This is related to the specific idea of “construction” which is at work here. Although the falling bodies of Galileo are not purely found in nature, but rather a product of a specific act of construction, such a construction is not the product of a subject (or a society) imposing its categories onto the world. Rather the model is one of interaction: Galileo and the phenomena are constructing a setting together, of which it is initially unclear whether it represents the behavior of the falling bodies or is rather a fiction created by Galileo. If an event occurs, in which Galileo is successful in stabilizing a certain setting of falling bodies, he is indeed inviting transcendent elements into the debate, but he lacks the authority or ability to fix their identity. “Just as the event, in itself, does not have the power to dictate how it will be narrated or the consequences that will be authorized on its behalf, neither does it have the power to select among its narrators” (Stengers 2000, p. 68). The transcendent element breaks in the discussion, but in the shape of a problem which does not stop the discussion, but rather opens it up in novel ways.

A similar argument is at work in Serres’s The Natural Contract (2011). In his own description of the Galileo affair, again in order to make a point about science in general, Serres is playing with the different forms of transcendence being invoked. According to Serres, Galileo’s famous last words “and yet it moves!” must be interpreted as invoking a transcendental court, outside of society, namely the natural world itself:

The cardinals decide and pass judgment in the name of canon law, of Roman law, and of Aristotle, the physicist jurist. To respond to them, Galileo tries to escape from these texts and conventions by positioning himself outside their laws: “my kingdom is not of this world,” he says, in substance, or, changing point of reference: “the world is not within the jurisdiction of this court.” He is appealing to a nonexistent authority. (Serres 2011, pp. 84–5)

According to Serres, Galileo is thus constructing a new transcendent authority, namely Nature. This new authority has, since then, become a dominant one. But what is at stake in Serres’s book is a contestation of this authority, mainly for political reasons: the traditional transcendent Nature, so productive for the sciences, has resulted in a neglect for the violence as produced by the sciences, for instance in the shape of global warming. Or as Serres states:

Science won all the rights three centuries ago now, by appealing to the Earth, which responded by moving. So the prophet became king. In our turn, we are appealing to an absent authority, when we cry, like Galileo, but before the court of his successors, former prophets turned kings: “the Earth is moved.” The immemorial, fixed Earth, which provided the conditions and foundations of our lives, is moving, the fundamental Earth is trembling. (Serres 2011, p. 87)

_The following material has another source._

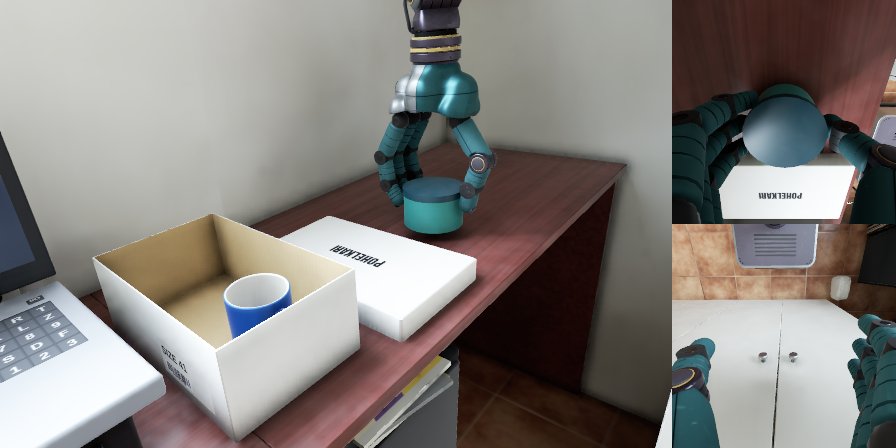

The conclusion of Serres is not that we should get rid of all forms of transcendence, but only that the traditional narrative of this transcendence element as Nature should be revised. The ecological crisis shows that we are still confronted with a transcendent force, beyond our control, but one for which the traditional terminology is inadequate and which should therefore be rearticulated.

In a sense, we find here is an echo of Taylor’s critique of “subtraction stories”: sociologists run the risk of telling a subtraction story of dismissing previous illusions about science, replacing it by a purely immanent description of how science ‘really’ is. But a different model is also possible, namely where it is not a question of subtraction, but rather of articulating a different relation with the sciences and transcendence. And this brings us indeed close to Latour (and Stengers), who started to speak of the figure of Gaia, in order to articulate an alternative to the “end of nature” (Latour 2004, p. 25).

Although Latour uses the figure of Gaia in other texts, it is mainly in his recent book Facing Gaia (2017) that she plays a prominent role. It is here that the metaphor of secularization also pops up and where Gaia is described as “a (finally secular) figure for nature.” The book has more religious themes and terminology, such as a whole discussion about Gnosticism and Eric Voegelin, which I will, however, leave aside here. I will only focus on the link between Gaia and secularity.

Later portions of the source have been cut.